Imagine if your child comes home from school with a report card that has only one letter on it. And she says, either proudly or with embarrassment, I am a A student or I am a D student. Isn’t that stupid? The letter may represent one test, but surely there is more to school than that one test.
Yes it is stupid.
And you have committed (you’re not alone, almost everyone does this) one of the many errors that Wilson points out, that of a logical attachment error. To attach the assessment, whether a grade, rubric score or even a narrative one, onto the student, to name the student as an “A” student or an “F” student or any other “label” confuses the assessment of the interaction of the student with whatever assessment event, test, performance, writing, drawing, singing, etc. . . with a “quality” of the student. It does not logically hold that the assessment of the event is an assessment of the individual and therefore cannot be used to make a statement about the student.
Attachment errors are, unfortunately a daily occurrence, are so socially embedded into the teaching and learning process that is public education that to question the pinning of a label onto the student as a characteristic of the student is to be considered outside the realm of acceptable discourse and is viewed as blasphemous (not to mention the looks one gets when one brings up these attachment errors).
To put it a little more simply, the testing/assessment event is not the student and therefore the student can’t logically be labelled with a label that should be pinned on the event.
FL just released the list of the ‘100 worst elementary schools in FL’ based on test scores. We have a few in our county. Surprise, they are all at least 90% free and reduced lunch. Now these schools are required to add an hour a day of reading instruction to the school day. Did the state allocate money for this? Of course not. So districts are scrambling trying to figure out how to pay teachers for an additional hour, how to transport those children on a different schedule from the rest of the district, what reading instruction they will use. And of course that doesn’t address the question of why the students in those schools who are on grade level now have to endure an extra hour of remediation.
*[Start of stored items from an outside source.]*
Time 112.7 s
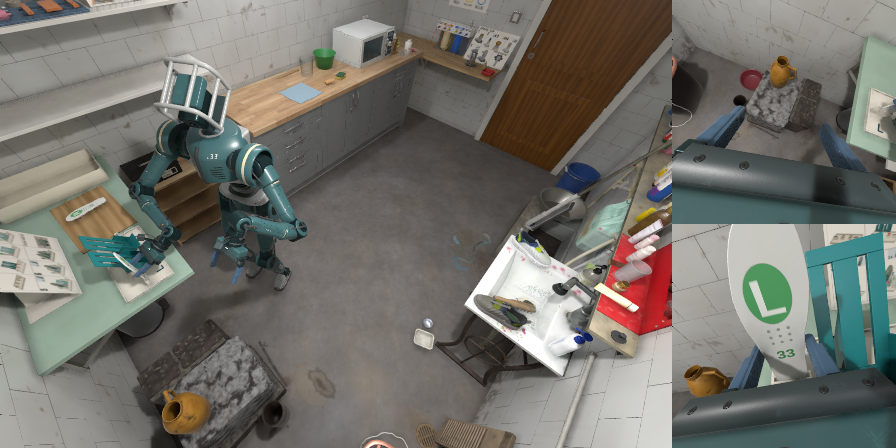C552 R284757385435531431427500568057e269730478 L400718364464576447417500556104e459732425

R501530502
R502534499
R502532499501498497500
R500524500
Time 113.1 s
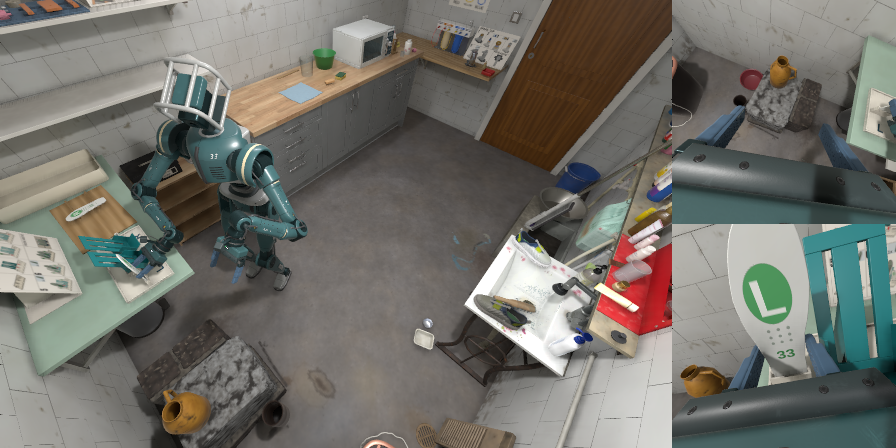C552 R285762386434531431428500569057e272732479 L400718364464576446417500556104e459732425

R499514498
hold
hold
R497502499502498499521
FL also just released this year’s school grades. This year the state changed the cut scores for the tests, ensuring there would be lower grades. They also increased the difficulty of the tests. In March or so, the DOE decided to make a one year only rule that no school would fall more than one grade level this year. This was to avoid the spectacle of thousands of schools becoming D’s and F’s. So now we have real grades and fake grades. A school that was an A last year and should have been a C this year based on the number of points the school earned in the convoluted algorithm, would actually be a B, but a B with an asterik (B*). Sort of like Roger Maris’ home run record. However, these * schools are being treated as if they actually were the lower grade, being put on priority lists, getting called into superintendent’s offices. So one has to ask, what was the purpose of the fake grades? There was only one purpose: to fool the public. The public would have been outraged at the drastic change in school grades. That, coupled with the fiasco with the writing test grades (because of a new scoring system, almost all schools would have fallen about 50%, so the state lowered the cut score), shows the games being played with FL’s testing system. And the children and teachers are paying the price. The public needs to know exactly what is going on.
Letter grades in Louisiana public schools as well. Will they be given to schools receiving vouchers? To be announced! But, I doubt it.
Thank you once again for pointing out that Florida has been draining the creative spirit and joy in learning from our children. I too hope your source is correct about the ‘collapse’ of this ludicrous system!